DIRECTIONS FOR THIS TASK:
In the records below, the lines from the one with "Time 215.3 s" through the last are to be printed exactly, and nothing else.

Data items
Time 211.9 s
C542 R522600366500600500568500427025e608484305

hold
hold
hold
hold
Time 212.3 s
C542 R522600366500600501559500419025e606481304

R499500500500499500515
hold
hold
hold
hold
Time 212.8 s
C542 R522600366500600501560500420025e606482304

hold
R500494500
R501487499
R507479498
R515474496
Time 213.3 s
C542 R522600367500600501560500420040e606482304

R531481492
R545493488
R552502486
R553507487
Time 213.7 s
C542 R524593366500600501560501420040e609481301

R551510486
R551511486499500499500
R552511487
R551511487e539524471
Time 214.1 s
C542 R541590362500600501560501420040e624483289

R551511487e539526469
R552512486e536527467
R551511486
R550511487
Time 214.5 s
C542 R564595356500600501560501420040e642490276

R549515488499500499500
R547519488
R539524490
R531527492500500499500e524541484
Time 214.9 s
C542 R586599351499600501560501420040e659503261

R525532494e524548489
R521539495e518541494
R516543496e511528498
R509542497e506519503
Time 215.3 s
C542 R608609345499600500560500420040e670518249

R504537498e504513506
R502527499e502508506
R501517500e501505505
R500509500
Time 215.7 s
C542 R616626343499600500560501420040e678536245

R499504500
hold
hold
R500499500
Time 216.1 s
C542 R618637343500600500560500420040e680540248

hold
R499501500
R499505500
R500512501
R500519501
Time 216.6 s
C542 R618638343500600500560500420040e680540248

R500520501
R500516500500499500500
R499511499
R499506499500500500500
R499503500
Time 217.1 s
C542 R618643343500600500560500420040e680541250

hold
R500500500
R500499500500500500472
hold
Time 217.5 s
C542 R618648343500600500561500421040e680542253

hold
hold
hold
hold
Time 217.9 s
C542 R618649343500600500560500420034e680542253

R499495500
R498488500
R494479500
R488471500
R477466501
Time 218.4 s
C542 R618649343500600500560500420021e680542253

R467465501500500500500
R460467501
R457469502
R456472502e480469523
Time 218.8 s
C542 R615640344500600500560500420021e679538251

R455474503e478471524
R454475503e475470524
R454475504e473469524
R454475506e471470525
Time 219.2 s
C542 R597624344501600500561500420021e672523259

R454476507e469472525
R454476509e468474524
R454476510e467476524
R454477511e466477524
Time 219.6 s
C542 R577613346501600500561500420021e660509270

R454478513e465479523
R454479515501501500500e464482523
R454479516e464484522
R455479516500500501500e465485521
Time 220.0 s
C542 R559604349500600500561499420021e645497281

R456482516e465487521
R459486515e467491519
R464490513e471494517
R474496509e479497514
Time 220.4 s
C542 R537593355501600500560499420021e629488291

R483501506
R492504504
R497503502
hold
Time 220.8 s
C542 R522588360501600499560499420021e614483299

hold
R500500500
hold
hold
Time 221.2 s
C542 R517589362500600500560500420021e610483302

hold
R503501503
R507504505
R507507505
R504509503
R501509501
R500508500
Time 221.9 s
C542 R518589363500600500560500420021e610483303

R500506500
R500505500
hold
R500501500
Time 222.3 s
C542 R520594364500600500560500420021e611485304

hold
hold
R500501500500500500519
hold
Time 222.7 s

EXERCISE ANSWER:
Time 215.3 s
C542 R608609345499600500560500420040e670518249

R504537498e504513506
R502527499e502508506
R501517500e501505505
R500509500
Time 215.7 s
C542 R616626343499600500560501420040e678536245

R499504500
hold
hold
R500499500
Time 216.1 s
C542 R618637343500600500560500420040e680540248

hold
R499501500
R499505500
R500512501
R500519501
Time 216.6 s
C542 R618638343500600500560500420040e680540248

R500520501
R500516500500499500500
R499511499
R499506499500500500500
R499503500
Time 217.1 s
C542 R618643343500600500560500420040e680541250

hold
R500500500
R500499500500500500472
hold
Time 217.5 s
C542 R618648343500600500561500421040e680542253

hold
hold
hold
hold
Time 217.9 s
C542 R618649343500600500560500420034e680542253

R499495500
R498488500
R494479500
R488471500
R477466501
Time 218.4 s
C542 R618649343500600500560500420021e680542253

R467465501500500500500
R460467501
R457469502
R456472502e480469523
Time 218.8 s
C542 R615640344500600500560500420021e679538251

R455474503e478471524
R454475503e475470524
R454475504e473469524
R454475506e471470525
Time 219.2 s
C542 R597624344501600500561500420021e672523259

R454476507e469472525
R454476509e468474524
R454476510e467476524
R454477511e466477524
Time 219.6 s
C542 R577613346501600500561500420021e660509270

R454478513e465479523
R454479515501501500500e464482523
R454479516e464484522
R455479516500500501500e465485521
Time 220.0 s
C542 R559604349500600500561499420021e645497281

R456482516e465487521
R459486515e467491519
R464490513e471494517
R474496509e479497514
Time 220.4 s
C542 R537593355501600500560499420021e629488291

R483501506
R492504504
R497503502
hold
Time 220.8 s
C542 R522588360501600499560499420021e614483299

hold
R500500500
hold
hold
Time 221.2 s
C542 R517589362500600500560500420021e610483302

hold
R503501503
R507504505
R507507505
R504509503
R501509501
R500508500
Time 221.9 s
C542 R518589363500600500560500420021e610483303

R500506500
R500505500
hold
R500501500
Time 222.3 s
C542 R520594364500600500560500420021e611485304

hold
hold
R500501500500500500519
hold
Time 222.7 s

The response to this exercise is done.